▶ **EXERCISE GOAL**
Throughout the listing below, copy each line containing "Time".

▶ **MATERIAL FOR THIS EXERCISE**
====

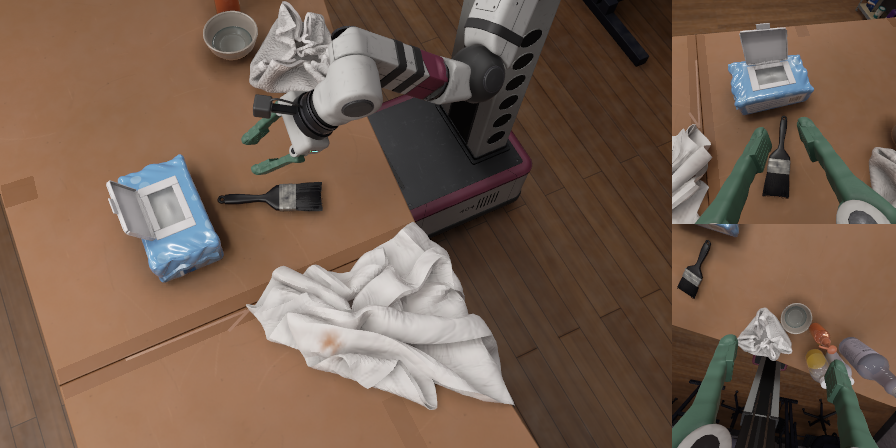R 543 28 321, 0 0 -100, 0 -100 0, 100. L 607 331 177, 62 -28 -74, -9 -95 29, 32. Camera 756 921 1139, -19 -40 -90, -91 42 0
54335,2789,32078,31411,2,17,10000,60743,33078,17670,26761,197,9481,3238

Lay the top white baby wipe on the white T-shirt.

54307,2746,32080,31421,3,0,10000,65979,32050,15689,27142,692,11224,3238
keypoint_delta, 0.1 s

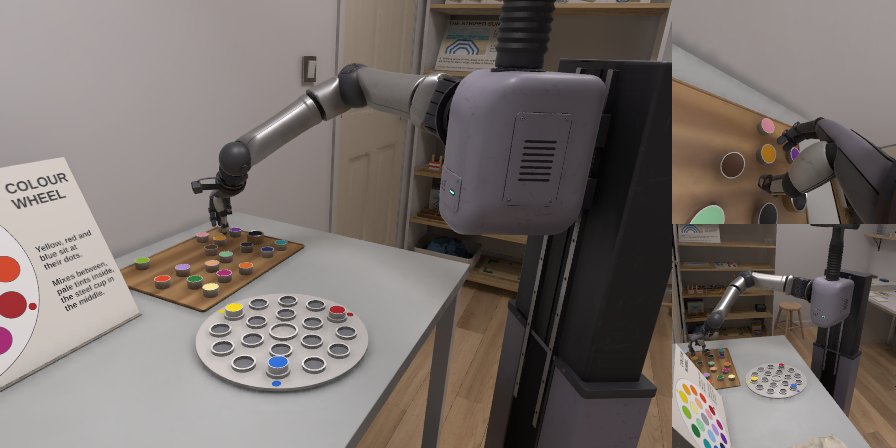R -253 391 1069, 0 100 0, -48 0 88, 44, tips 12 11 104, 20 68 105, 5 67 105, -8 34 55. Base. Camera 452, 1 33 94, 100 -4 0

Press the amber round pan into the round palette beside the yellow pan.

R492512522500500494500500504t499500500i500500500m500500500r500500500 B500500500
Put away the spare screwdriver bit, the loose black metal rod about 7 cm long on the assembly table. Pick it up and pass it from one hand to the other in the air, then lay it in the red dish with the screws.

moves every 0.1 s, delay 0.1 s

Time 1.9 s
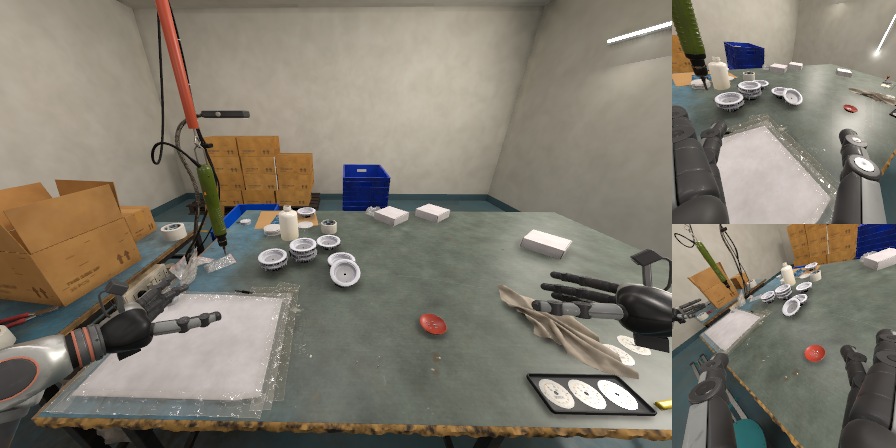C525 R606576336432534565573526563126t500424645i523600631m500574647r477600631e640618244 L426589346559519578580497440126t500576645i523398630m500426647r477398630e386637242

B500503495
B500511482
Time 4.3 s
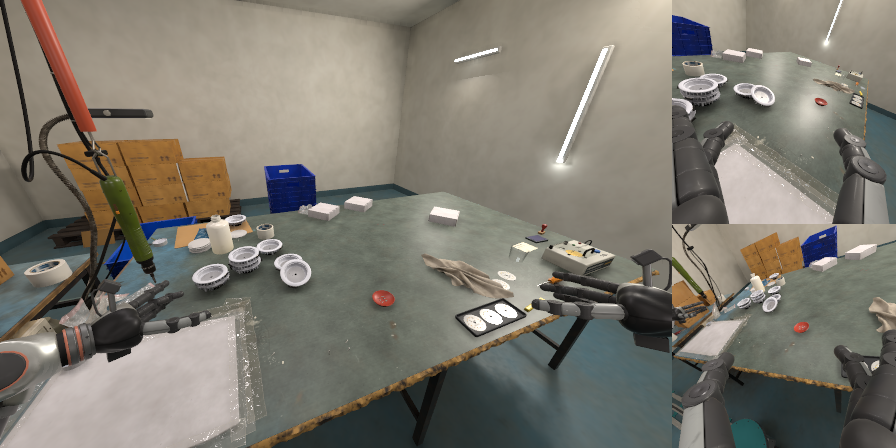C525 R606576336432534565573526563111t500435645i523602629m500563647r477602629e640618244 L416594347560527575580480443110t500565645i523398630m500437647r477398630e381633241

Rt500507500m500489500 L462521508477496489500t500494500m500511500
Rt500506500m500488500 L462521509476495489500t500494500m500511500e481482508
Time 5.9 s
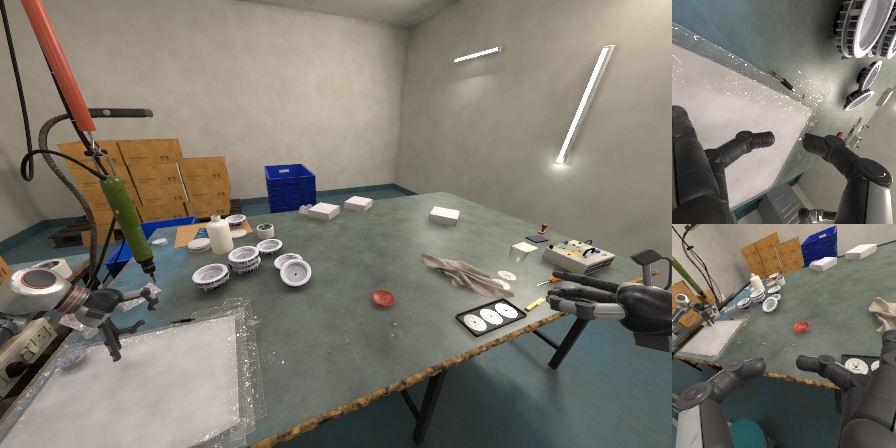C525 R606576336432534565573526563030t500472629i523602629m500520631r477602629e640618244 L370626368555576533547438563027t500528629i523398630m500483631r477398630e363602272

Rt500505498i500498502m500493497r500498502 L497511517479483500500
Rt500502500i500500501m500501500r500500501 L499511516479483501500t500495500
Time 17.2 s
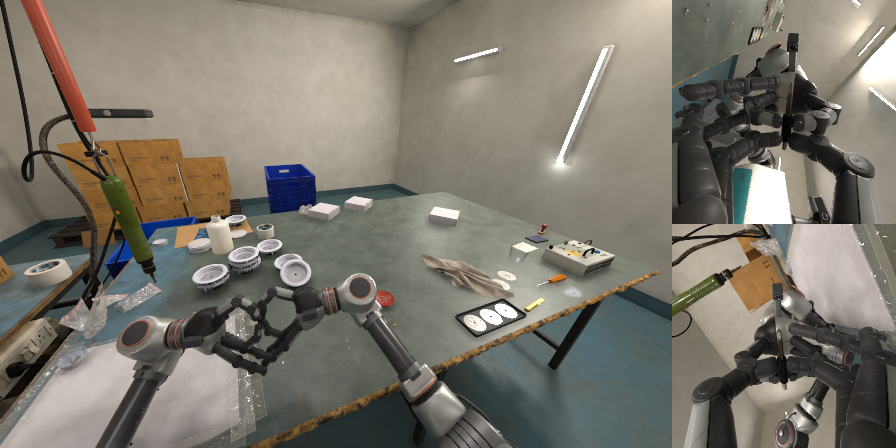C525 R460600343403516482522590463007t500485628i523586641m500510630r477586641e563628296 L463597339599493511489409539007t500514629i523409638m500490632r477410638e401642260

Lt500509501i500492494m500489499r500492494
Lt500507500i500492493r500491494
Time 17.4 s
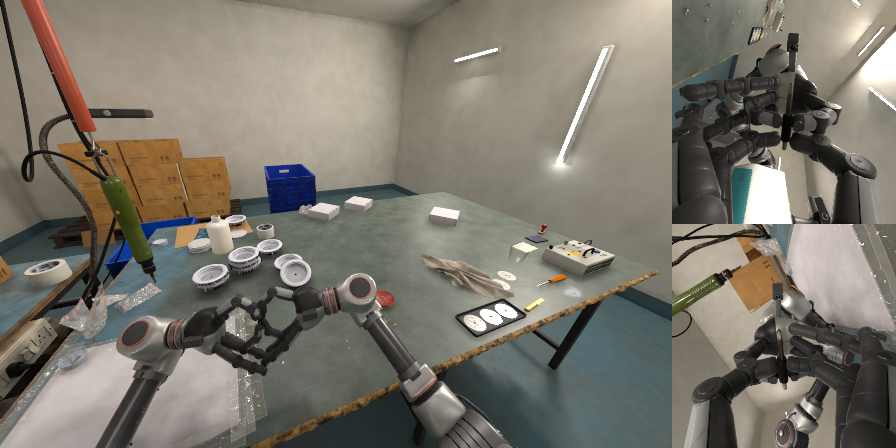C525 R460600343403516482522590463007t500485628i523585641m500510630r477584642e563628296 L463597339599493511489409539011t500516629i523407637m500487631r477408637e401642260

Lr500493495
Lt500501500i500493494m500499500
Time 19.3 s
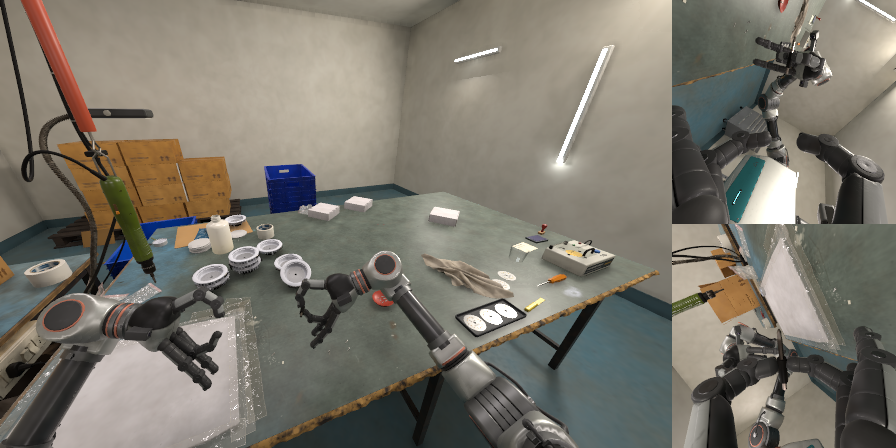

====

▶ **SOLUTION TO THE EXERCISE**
Time 1.9 s
Time 4.3 s
Time 5.9 s
Time 17.2 s
Time 17.4 s
Time 19.3 s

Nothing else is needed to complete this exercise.